Balance sheet analysis provides several ways to examine a company's total value. Evaluate companies by examining their balance sheets for potential cash flow and asset values. Compare the balance sheet analysis to its stock market value and find the company's market value as a going concern. It is very important to understand that there is no one way to compute the total value of a company. Use the technique most relevant to your needs.
Use a spreadsheet program to calculate the total assets and liabilities from the company balance sheet. Subtract liabilities from assets to get net worth. This represents both the raw value of the company's worth were it to be liquidated and its name recognition value (also called the company's value as a going concern). Subtract from the net worth any goodwill listed on the balance sheet. The result is book value. Book value represents the realizable worth of the assets after paying all creditors.
Multiply the book value by a discount for each asset to find a company's liquidation value. This is the company value were it to be liquidated in an auction. This assumes the company has no value as a going concern and that all assets can be turned to cash. This is the realizable total value of a company. It is a worst-case scenario of prices. This can be calculated as a three-column spreadsheet: asset value, liquidation value and results of multiplying column 1 by column 2.
Measure the cash flow generated by the company before taxes, interest and amortization. Like a bond that pays interest, choose how much you would pay to receive that cash flow into the future. Adjust the number for possible earning changes. The sum that approximates the amount needed for cash flow is the company's worth.

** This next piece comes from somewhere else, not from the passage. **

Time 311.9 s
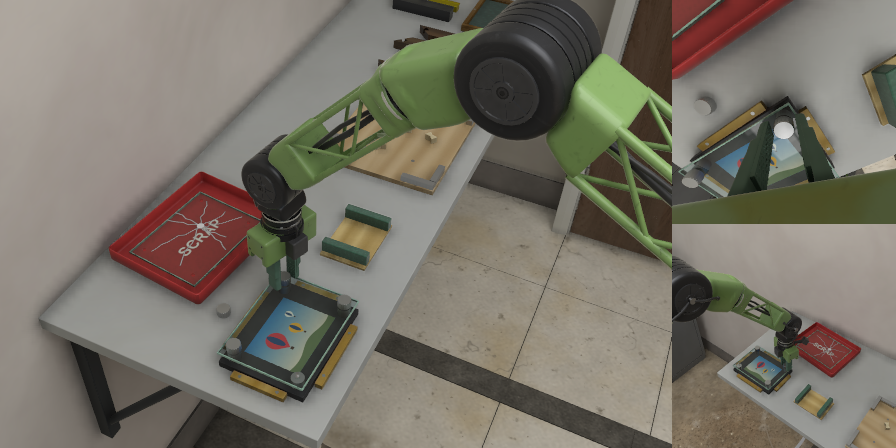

Compute a market value by multiplying the number of shares by the current stock price. This is the total market value of the company. Use this number to gauge the value of the company relative to the value computed in a balance sheet.
Use a going-private value of a public company to estimate what its worth would be if the company were to be taken private and cost-cutting management introduced. This estimate of total value relies on strategically selling nonessential assets, cost cutting and realignment of product sales. This price is typically higher than stock market values and realizes that large public companies often have assets that are not deployed as usefully as possible. This value represents a "best case" of true value, because it presumes increased earnings and cash from unnecessary assets.
Total company value should always be looked at in terms of what a company can do more profitably and what assets a company can best convert to cash.